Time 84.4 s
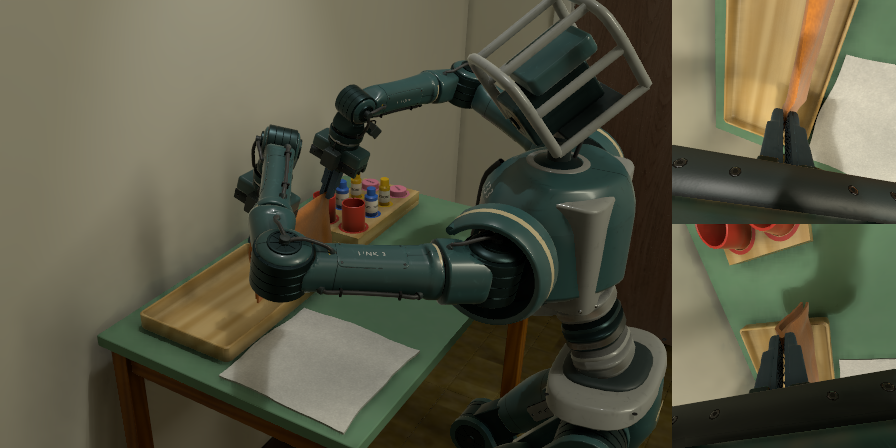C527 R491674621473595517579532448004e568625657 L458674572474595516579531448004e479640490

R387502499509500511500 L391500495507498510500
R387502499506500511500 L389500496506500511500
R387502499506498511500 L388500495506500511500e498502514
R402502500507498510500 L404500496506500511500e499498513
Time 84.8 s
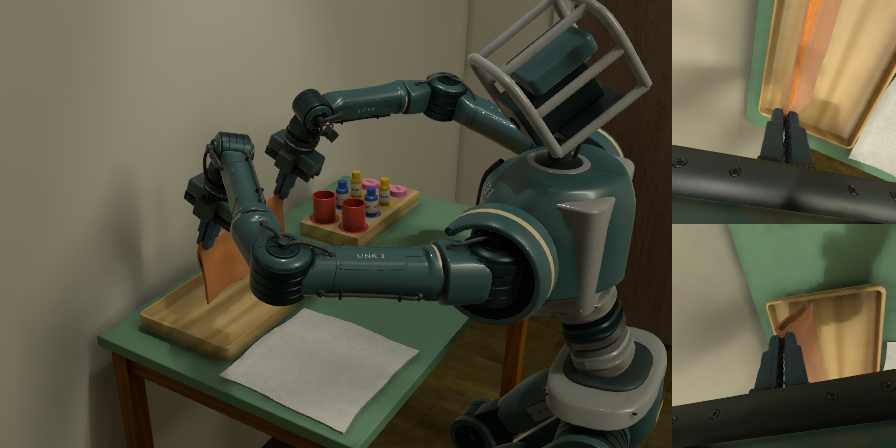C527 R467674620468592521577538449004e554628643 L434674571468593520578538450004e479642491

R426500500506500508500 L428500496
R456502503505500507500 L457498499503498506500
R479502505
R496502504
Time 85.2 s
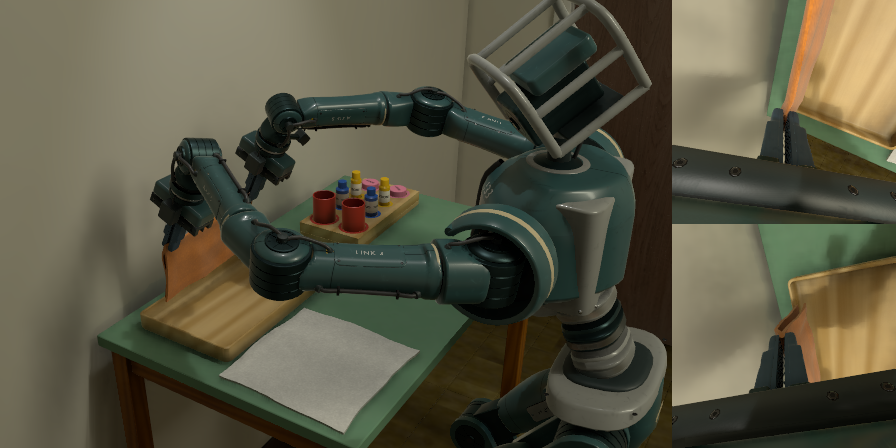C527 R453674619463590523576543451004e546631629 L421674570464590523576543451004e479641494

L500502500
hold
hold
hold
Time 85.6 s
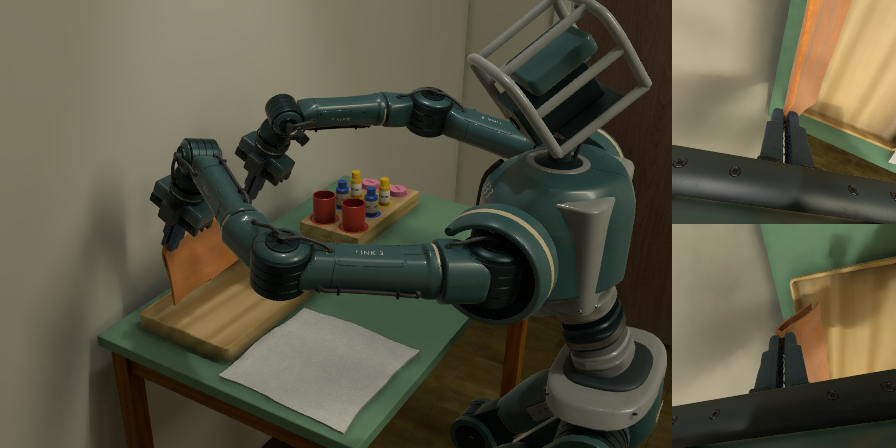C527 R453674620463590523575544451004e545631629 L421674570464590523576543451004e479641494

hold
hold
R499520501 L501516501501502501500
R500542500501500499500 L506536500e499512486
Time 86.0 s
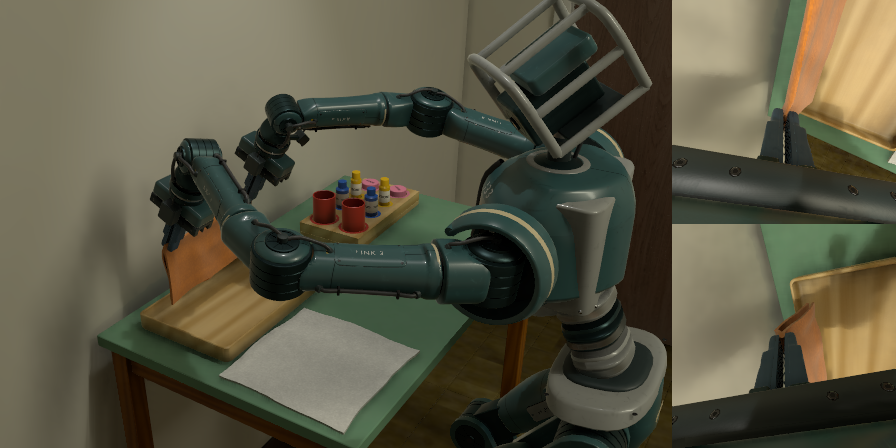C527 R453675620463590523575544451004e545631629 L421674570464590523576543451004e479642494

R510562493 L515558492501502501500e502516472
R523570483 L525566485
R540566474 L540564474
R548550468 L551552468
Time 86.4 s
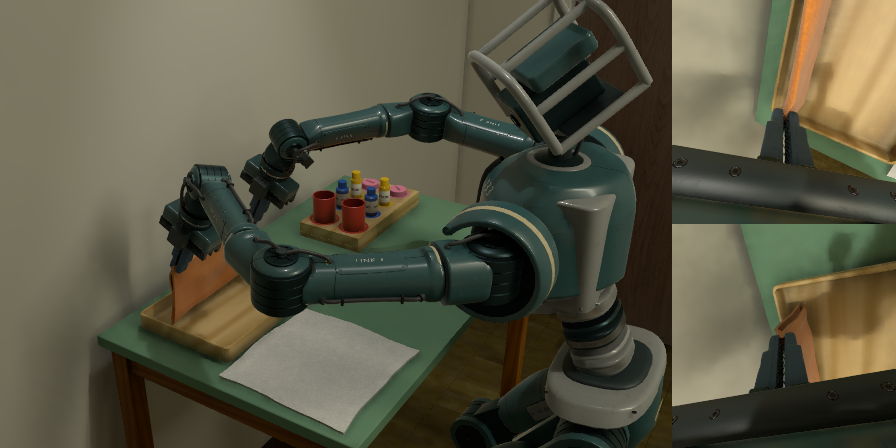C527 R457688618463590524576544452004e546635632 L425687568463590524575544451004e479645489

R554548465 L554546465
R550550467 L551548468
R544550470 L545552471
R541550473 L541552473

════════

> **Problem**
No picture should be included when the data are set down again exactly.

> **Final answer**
Time 84.4 s
C527 R491674621473595517579532448004e568625657 L458674572474595516579531448004e479640490

R387502499509500511500 L391500495507498510500
R387502499506500511500 L389500496506500511500
R387502499506498511500 L388500495506500511500e498502514
R402502500507498510500 L404500496506500511500e499498513
Time 84.8 s
C527 R467674620468592521577538449004e554628643 L434674571468593520578538450004e479642491

R426500500506500508500 L428500496
R456502503505500507500 L457498499503498506500
R479502505
R496502504
Time 85.2 s
C527 R453674619463590523576543451004e546631629 L421674570464590523576543451004e479641494

L500502500
hold
hold
hold
Time 85.6 s
C527 R453674620463590523575544451004e545631629 L421674570464590523576543451004e479641494

hold
hold
R499520501 L501516501501502501500
R500542500501500499500 L506536500e499512486
Time 86.0 s
C527 R453675620463590523575544451004e545631629 L421674570464590523576543451004e479642494

R510562493 L515558492501502501500e502516472
R523570483 L525566485
R540566474 L540564474
R548550468 L551552468
Time 86.4 s
C527 R457688618463590524576544452004e546635632 L425687568463590524575544451004e479645489

R554548465 L554546465
R550550467 L551548468
R544550470 L545552471
R541550473 L541552473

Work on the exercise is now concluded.